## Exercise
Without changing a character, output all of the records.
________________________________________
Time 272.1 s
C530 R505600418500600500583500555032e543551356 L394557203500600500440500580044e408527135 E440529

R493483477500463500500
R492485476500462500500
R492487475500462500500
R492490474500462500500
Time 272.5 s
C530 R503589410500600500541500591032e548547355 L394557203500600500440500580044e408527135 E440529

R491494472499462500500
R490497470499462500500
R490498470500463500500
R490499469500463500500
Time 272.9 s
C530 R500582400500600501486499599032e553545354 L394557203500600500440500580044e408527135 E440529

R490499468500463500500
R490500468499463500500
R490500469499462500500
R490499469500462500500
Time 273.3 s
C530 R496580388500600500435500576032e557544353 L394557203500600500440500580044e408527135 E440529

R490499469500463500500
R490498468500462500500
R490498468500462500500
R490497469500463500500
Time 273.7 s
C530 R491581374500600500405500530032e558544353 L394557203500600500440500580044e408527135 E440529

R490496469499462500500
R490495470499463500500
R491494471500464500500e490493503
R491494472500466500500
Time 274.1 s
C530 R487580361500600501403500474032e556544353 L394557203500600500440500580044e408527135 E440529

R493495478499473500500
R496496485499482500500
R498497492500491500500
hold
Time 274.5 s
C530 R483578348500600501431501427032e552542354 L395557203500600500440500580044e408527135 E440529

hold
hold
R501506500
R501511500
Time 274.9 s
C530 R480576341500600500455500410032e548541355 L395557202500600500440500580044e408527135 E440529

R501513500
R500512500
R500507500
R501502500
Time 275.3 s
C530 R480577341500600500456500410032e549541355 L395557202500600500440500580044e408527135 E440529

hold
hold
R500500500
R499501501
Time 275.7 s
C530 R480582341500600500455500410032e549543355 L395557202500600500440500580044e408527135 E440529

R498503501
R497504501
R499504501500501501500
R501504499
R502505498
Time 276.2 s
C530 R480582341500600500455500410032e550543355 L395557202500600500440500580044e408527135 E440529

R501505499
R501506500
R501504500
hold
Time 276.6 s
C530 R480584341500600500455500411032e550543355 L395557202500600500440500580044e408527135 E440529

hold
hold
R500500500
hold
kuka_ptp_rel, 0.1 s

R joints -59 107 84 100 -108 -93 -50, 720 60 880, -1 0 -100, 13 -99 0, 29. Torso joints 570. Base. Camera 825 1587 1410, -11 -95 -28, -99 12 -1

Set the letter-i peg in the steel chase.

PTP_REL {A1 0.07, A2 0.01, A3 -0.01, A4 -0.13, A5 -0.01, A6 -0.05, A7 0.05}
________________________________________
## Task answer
Time 272.1 s
C530 R505600418500600500583500555032e543551356 L394557203500600500440500580044e408527135 E440529

R493483477500463500500
R492485476500462500500
R492487475500462500500
R492490474500462500500
Time 272.5 s
C530 R503589410500600500541500591032e548547355 L394557203500600500440500580044e408527135 E440529

R491494472499462500500
R490497470499462500500
R490498470500463500500
R490499469500463500500
Time 272.9 s
C530 R500582400500600501486499599032e553545354 L394557203500600500440500580044e408527135 E440529

R490499468500463500500
R490500468499463500500
R490500469499462500500
R490499469500462500500
Time 273.3 s
C530 R496580388500600500435500576032e557544353 L394557203500600500440500580044e408527135 E440529

R490499469500463500500
R490498468500462500500
R490498468500462500500
R490497469500463500500
Time 273.7 s
C530 R491581374500600500405500530032e558544353 L394557203500600500440500580044e408527135 E440529

R490496469499462500500
R490495470499463500500
R491494471500464500500e490493503
R491494472500466500500
Time 274.1 s
C530 R487580361500600501403500474032e556544353 L394557203500600500440500580044e408527135 E440529

R493495478499473500500
R496496485499482500500
R498497492500491500500
hold
Time 274.5 s
C530 R483578348500600501431501427032e552542354 L395557203500600500440500580044e408527135 E440529

hold
hold
R501506500
R501511500
Time 274.9 s
C530 R480576341500600500455500410032e548541355 L395557202500600500440500580044e408527135 E440529

R501513500
R500512500
R500507500
R501502500
Time 275.3 s
C530 R480577341500600500456500410032e549541355 L395557202500600500440500580044e408527135 E440529

hold
hold
R500500500
R499501501
Time 275.7 s
C530 R480582341500600500455500410032e549543355 L395557202500600500440500580044e408527135 E440529

R498503501
R497504501
R499504501500501501500
R501504499
R502505498
Time 276.2 s
C530 R480582341500600500455500410032e550543355 L395557202500600500440500580044e408527135 E440529

R501505499
R501506500
R501504500
hold
Time 276.6 s
C530 R480584341500600500455500411032e550543355 L395557202500600500440500580044e408527135 E440529

hold
hold
R500500500
hold
kuka_ptp_rel, 0.1 s

R joints -59 107 84 100 -108 -93 -50, 720 60 880, -1 0 -100, 13 -99 0, 29. Torso joints 570. Base. Camera 825 1587 1410, -11 -95 -28, -99 12 -1

Set the letter-i peg in the steel chase.

PTP_REL {A1 0.07, A2 0.01, A3 -0.01, A4 -0.13, A5 -0.01, A6 -0.05, A7 0.05}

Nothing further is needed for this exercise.